1. A shelving system comprising:

(a) two spaced apart pairs of support rods deployed substantially vertically;

(b) a plurality of shelves of molded polymer material, each of said shelves having two open ends and an upper surface, each of said shelves being formed with two openings in said upper surface adjacent to each of said open ends; and

(c) for each of said shelves, two suspension inserts each having a pair of vertical bores configured for forming suspension joints with said support rods, said suspension inserts being configured such that, when they are engaged within said open ends, they form a closed shelf unit with said bores aligned with said openings.

2. The shelving system of claim 1, further comprising a plurality of retaining elements configured for attachment to said support rods, wherein said vertical bores of at least two of said suspension inserts have a substantially conical internal surface for trapping said retaining elements between said bores and said support rods.

3. The shelving system of claim 1, wherein at least two of said suspension inserts corresponding to at least one of said shelf units further include retaining projections projecting inwardly into said bores so as to engage recesses in said support rods, thereby fixing a vertical position of said at least one shelf unit.

4. The shelving system of claim 1, wherein each of said shelves is formed with hollow supports of closed cross-section extending substantially continuously between said open ends.

5. The shelving system of claim 4, wherein at least one of said hollow supports of at least one of said shelves features an intermediate reinforced portion having an internal wall subdividing said closed cross-section, said internal wall extending along the direction of extension of said hollow supports.

6. The shelving system of claim 4, wherein said hollow supports of at least one of said shelves feature an intermediate portion, and wherein the area of said closed cross-section varies along the length of at least one of said hollow supports, having a larger value adjacent to said open ends than within said intermediate portion.

7. The shelving system of claim 4, wherein each of said shelves features at least three of said hollow supports including a front support, a rear support and an intermediate support, each of said supports having a depth, said depth of said intermediate support being less than about half of said depth of said front and rear supports.

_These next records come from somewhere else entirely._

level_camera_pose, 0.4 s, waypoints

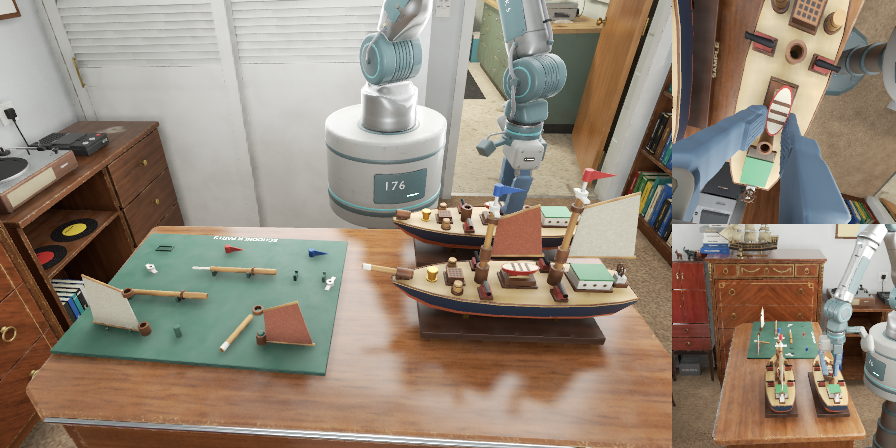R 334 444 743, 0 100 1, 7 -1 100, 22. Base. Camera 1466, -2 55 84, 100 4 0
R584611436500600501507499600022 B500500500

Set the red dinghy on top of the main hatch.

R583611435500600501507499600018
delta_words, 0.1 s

8. The shelving system of claim 7, further comprising a clip-on drawer assembly configured for attachment to said shelf units, said drawer assembly including a drawer, said drawer having dimensions such that it can be packed between two of said shelves when placed in abutment for storage without increasing a gross volume occupied by said two shelves.

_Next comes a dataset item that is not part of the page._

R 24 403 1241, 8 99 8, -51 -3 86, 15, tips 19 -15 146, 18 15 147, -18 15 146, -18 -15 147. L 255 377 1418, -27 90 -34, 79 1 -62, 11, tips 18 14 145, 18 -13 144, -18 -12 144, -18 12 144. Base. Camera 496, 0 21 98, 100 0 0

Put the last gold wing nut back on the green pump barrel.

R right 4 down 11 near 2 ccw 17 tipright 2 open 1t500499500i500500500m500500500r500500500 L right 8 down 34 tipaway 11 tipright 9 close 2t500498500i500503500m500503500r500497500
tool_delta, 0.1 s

9. The shelving system of claim 1, further comprising:

(a) a drawer frame configured for snap-on attachment to the underside of one of said shelves; and

(b) a drawer slidably receivable within said drawer frame.

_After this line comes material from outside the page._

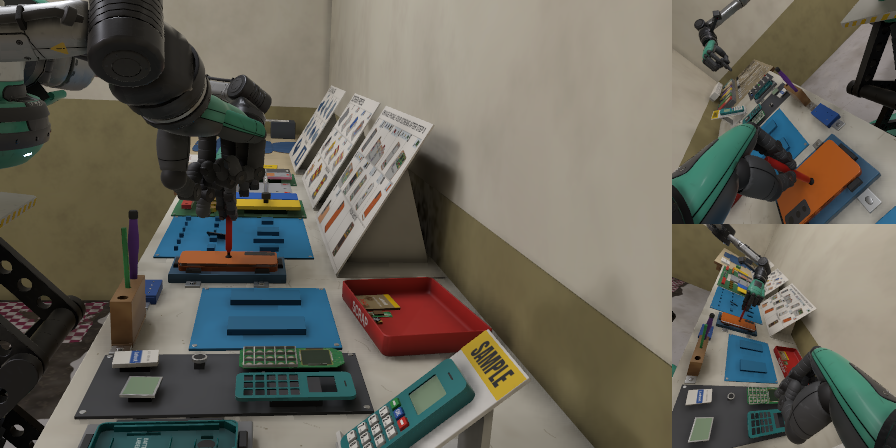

10. The shelving system of claim 9, wherein at least one of said shelves and said drawer frame feature corresponding attachment holes, the system further comprising a plurality of snap-in flexible rivets snapably receivable within corresponding attachment holes of said at least one of said shelves and said drawer frame for attaching said drawer frame to one of said shelves.

11. The shelving system of claim 10, wherein each of said flexible rivets has a central bore, the system further comprising a plurality of locking pins to be inserted into said central bores after attachment of said drawer frame, said locking pins being configured so as to limit deformation of said flexible rivets, thereby preventing their removal.